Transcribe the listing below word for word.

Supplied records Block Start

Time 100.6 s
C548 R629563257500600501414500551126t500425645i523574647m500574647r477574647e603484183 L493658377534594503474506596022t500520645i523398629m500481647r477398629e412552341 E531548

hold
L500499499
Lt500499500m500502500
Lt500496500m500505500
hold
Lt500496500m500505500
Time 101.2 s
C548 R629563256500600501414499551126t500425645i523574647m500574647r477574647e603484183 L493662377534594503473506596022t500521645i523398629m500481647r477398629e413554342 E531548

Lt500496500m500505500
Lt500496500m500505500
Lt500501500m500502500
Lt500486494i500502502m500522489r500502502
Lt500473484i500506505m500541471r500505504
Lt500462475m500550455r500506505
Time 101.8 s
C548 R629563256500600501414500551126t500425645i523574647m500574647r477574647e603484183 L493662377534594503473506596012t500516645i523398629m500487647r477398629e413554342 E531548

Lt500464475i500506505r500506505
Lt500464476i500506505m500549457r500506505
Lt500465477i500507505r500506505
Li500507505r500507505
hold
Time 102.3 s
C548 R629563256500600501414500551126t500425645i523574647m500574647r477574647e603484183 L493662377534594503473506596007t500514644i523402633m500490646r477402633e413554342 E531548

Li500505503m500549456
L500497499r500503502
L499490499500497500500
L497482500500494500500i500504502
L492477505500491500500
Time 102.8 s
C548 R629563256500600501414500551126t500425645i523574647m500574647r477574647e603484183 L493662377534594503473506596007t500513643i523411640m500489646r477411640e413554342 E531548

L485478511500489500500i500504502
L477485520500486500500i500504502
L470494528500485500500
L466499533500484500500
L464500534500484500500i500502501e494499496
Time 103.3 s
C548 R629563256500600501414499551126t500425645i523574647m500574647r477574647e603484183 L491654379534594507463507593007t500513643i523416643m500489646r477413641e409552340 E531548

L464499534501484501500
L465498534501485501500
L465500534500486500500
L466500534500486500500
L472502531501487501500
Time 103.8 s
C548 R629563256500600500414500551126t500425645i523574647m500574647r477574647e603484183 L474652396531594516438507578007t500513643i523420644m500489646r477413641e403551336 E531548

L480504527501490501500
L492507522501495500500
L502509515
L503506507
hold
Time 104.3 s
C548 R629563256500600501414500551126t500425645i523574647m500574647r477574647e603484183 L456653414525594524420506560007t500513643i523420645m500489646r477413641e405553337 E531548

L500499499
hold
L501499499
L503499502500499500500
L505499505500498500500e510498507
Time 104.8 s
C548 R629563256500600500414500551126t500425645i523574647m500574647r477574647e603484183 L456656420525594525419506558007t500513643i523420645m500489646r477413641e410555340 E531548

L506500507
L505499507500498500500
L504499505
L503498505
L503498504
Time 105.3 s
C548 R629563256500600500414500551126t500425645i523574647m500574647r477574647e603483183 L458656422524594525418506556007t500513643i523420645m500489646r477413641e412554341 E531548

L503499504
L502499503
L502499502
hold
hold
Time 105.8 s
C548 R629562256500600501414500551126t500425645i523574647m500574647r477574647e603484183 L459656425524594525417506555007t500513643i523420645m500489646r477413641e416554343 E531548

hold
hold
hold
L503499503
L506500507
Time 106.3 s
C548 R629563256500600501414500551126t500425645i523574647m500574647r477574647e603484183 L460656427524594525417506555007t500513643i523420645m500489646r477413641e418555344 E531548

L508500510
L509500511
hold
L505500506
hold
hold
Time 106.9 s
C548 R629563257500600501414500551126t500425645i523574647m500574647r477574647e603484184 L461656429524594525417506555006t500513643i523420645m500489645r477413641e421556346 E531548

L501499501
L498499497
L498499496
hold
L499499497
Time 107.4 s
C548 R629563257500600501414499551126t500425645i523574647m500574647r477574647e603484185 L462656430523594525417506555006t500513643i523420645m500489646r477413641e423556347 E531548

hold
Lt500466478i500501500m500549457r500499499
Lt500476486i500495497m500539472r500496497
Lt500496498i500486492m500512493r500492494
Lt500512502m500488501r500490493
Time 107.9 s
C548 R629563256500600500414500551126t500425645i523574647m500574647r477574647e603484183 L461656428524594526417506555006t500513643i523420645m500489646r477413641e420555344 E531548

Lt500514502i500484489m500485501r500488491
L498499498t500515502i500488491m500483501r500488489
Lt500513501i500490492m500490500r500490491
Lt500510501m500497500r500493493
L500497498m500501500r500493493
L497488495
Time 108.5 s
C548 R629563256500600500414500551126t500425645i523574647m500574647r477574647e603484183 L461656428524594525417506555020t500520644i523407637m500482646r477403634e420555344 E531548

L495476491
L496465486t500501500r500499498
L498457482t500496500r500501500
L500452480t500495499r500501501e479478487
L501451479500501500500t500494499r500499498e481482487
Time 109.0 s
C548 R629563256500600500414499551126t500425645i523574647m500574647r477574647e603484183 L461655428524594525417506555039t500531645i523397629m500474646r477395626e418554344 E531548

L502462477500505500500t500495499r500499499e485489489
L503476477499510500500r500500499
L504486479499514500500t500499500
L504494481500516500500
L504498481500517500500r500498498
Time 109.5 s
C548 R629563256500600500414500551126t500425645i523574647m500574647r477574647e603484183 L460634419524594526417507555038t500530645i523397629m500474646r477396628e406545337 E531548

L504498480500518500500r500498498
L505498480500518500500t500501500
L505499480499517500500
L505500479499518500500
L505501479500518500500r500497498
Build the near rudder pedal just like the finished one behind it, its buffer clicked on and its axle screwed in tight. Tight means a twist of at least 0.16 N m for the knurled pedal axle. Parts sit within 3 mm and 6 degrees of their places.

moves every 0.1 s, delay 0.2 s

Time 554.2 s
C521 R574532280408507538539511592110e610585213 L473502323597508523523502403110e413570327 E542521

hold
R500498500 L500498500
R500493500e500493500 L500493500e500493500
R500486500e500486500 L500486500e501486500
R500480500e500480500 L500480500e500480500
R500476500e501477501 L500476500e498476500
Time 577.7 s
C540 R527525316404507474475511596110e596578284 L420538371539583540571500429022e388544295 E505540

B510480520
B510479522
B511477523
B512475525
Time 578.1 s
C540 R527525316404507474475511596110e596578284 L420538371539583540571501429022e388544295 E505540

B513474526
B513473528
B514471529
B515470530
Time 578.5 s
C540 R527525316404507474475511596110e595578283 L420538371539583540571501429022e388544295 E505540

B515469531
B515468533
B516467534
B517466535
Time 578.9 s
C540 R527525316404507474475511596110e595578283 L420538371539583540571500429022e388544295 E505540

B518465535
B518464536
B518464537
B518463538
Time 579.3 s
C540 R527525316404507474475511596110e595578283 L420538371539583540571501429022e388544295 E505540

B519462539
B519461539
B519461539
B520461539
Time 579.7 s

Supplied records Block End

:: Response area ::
Time 100.6 s
C548 R629563257500600501414500551126t500425645i523574647m500574647r477574647e603484183 L493658377534594503474506596022t500520645i523398629m500481647r477398629e412552341 E531548

hold
L500499499
Lt500499500m500502500
Lt500496500m500505500
hold
Lt500496500m500505500
Time 101.2 s
C548 R629563256500600501414499551126t500425645i523574647m500574647r477574647e603484183 L493662377534594503473506596022t500521645i523398629m500481647r477398629e413554342 E531548

Lt500496500m500505500
Lt500496500m500505500
Lt500501500m500502500
Lt500486494i500502502m500522489r500502502
Lt500473484i500506505m500541471r500505504
Lt500462475m500550455r500506505
Time 101.8 s
C548 R629563256500600501414500551126t500425645i523574647m500574647r477574647e603484183 L493662377534594503473506596012t500516645i523398629m500487647r477398629e413554342 E531548

Lt500464475i500506505r500506505
Lt500464476i500506505m500549457r500506505
Lt500465477i500507505r500506505
Li500507505r500507505
hold
Time 102.3 s
C548 R629563256500600501414500551126t500425645i523574647m500574647r477574647e603484183 L493662377534594503473506596007t500514644i523402633m500490646r477402633e413554342 E531548

Li500505503m500549456
L500497499r500503502
L499490499500497500500
L497482500500494500500i500504502
L492477505500491500500
Time 102.8 s
C548 R629563256500600501414500551126t500425645i523574647m500574647r477574647e603484183 L493662377534594503473506596007t500513643i523411640m500489646r477411640e413554342 E531548

L485478511500489500500i500504502
L477485520500486500500i500504502
L470494528500485500500
L466499533500484500500
L464500534500484500500i500502501e494499496
Time 103.3 s
C548 R629563256500600501414499551126t500425645i523574647m500574647r477574647e603484183 L491654379534594507463507593007t500513643i523416643m500489646r477413641e409552340 E531548

L464499534501484501500
L465498534501485501500
L465500534500486500500
L466500534500486500500
L472502531501487501500
Time 103.8 s
C548 R629563256500600500414500551126t500425645i523574647m500574647r477574647e603484183 L474652396531594516438507578007t500513643i523420644m500489646r477413641e403551336 E531548

L480504527501490501500
L492507522501495500500
L502509515
L503506507
hold
Time 104.3 s
C548 R629563256500600501414500551126t500425645i523574647m500574647r477574647e603484183 L456653414525594524420506560007t500513643i523420645m500489646r477413641e405553337 E531548

L500499499
hold
L501499499
L503499502500499500500
L505499505500498500500e510498507
Time 104.8 s
C548 R629563256500600500414500551126t500425645i523574647m500574647r477574647e603484183 L456656420525594525419506558007t500513643i523420645m500489646r477413641e410555340 E531548

L506500507
L505499507500498500500
L504499505
L503498505
L503498504
Time 105.3 s
C548 R629563256500600500414500551126t500425645i523574647m500574647r477574647e603483183 L458656422524594525418506556007t500513643i523420645m500489646r477413641e412554341 E531548

L503499504
L502499503
L502499502
hold
hold
Time 105.8 s
C548 R629562256500600501414500551126t500425645i523574647m500574647r477574647e603484183 L459656425524594525417506555007t500513643i523420645m500489646r477413641e416554343 E531548

hold
hold
hold
L503499503
L506500507
Time 106.3 s
C548 R629563256500600501414500551126t500425645i523574647m500574647r477574647e603484183 L460656427524594525417506555007t500513643i523420645m500489646r477413641e418555344 E531548

L508500510
L509500511
hold
L505500506
hold
hold
Time 106.9 s
C548 R629563257500600501414500551126t500425645i523574647m500574647r477574647e603484184 L461656429524594525417506555006t500513643i523420645m500489645r477413641e421556346 E531548

L501499501
L498499497
L498499496
hold
L499499497
Time 107.4 s
C548 R629563257500600501414499551126t500425645i523574647m500574647r477574647e603484185 L462656430523594525417506555006t500513643i523420645m500489646r477413641e423556347 E531548

hold
Lt500466478i500501500m500549457r500499499
Lt500476486i500495497m500539472r500496497
Lt500496498i500486492m500512493r500492494
Lt500512502m500488501r500490493
Time 107.9 s
C548 R629563256500600500414500551126t500425645i523574647m500574647r477574647e603484183 L461656428524594526417506555006t500513643i523420645m500489646r477413641e420555344 E531548

Lt500514502i500484489m500485501r500488491
L498499498t500515502i500488491m500483501r500488489
Lt500513501i500490492m500490500r500490491
Lt500510501m500497500r500493493
L500497498m500501500r500493493
L497488495
Time 108.5 s
C548 R629563256500600500414500551126t500425645i523574647m500574647r477574647e603484183 L461656428524594525417506555020t500520644i523407637m500482646r477403634e420555344 E531548

L495476491
L496465486t500501500r500499498
L498457482t500496500r500501500
L500452480t500495499r500501501e479478487
L501451479500501500500t500494499r500499498e481482487
Time 109.0 s
C548 R629563256500600500414499551126t500425645i523574647m500574647r477574647e603484183 L461655428524594525417506555039t500531645i523397629m500474646r477395626e418554344 E531548

L502462477500505500500t500495499r500499499e485489489
L503476477499510500500r500500499
L504486479499514500500t500499500
L504494481500516500500
L504498481500517500500r500498498
Time 109.5 s
C548 R629563256500600500414500551126t500425645i523574647m500574647r477574647e603484183 L460634419524594526417507555038t500530645i523397629m500474646r477396628e406545337 E531548

L504498480500518500500r500498498
L505498480500518500500t500501500
L505499480499517500500
L505500479499518500500
L505501479500518500500r500497498
Build the near rudder pedal just like the finished one behind it, its buffer clicked on and its axle screwed in tight. Tight means a twist of at least 0.16 N m for the knurled pedal axle. Parts sit within 3 mm and 6 degrees of their places.

moves every 0.1 s, delay 0.2 s

Time 554.2 s
C521 R574532280408507538539511592110e610585213 L473502323597508523523502403110e413570327 E542521

hold
R500498500 L500498500
R500493500e500493500 L500493500e500493500
R500486500e500486500 L500486500e501486500
R500480500e500480500 L500480500e500480500
R500476500e501477501 L500476500e498476500
Time 577.7 s
C540 R527525316404507474475511596110e596578284 L420538371539583540571500429022e388544295 E505540

B510480520
B510479522
B511477523
B512475525
Time 578.1 s
C540 R527525316404507474475511596110e596578284 L420538371539583540571501429022e388544295 E505540

B513474526
B513473528
B514471529
B515470530
Time 578.5 s
C540 R527525316404507474475511596110e595578283 L420538371539583540571501429022e388544295 E505540

B515469531
B515468533
B516467534
B517466535
Time 578.9 s
C540 R527525316404507474475511596110e595578283 L420538371539583540571500429022e388544295 E505540

B518465535
B518464536
B518464537
B518463538
Time 579.3 s
C540 R527525316404507474475511596110e595578283 L420538371539583540571501429022e388544295 E505540

B519462539
B519461539
B519461539
B520461539
Time 579.7 s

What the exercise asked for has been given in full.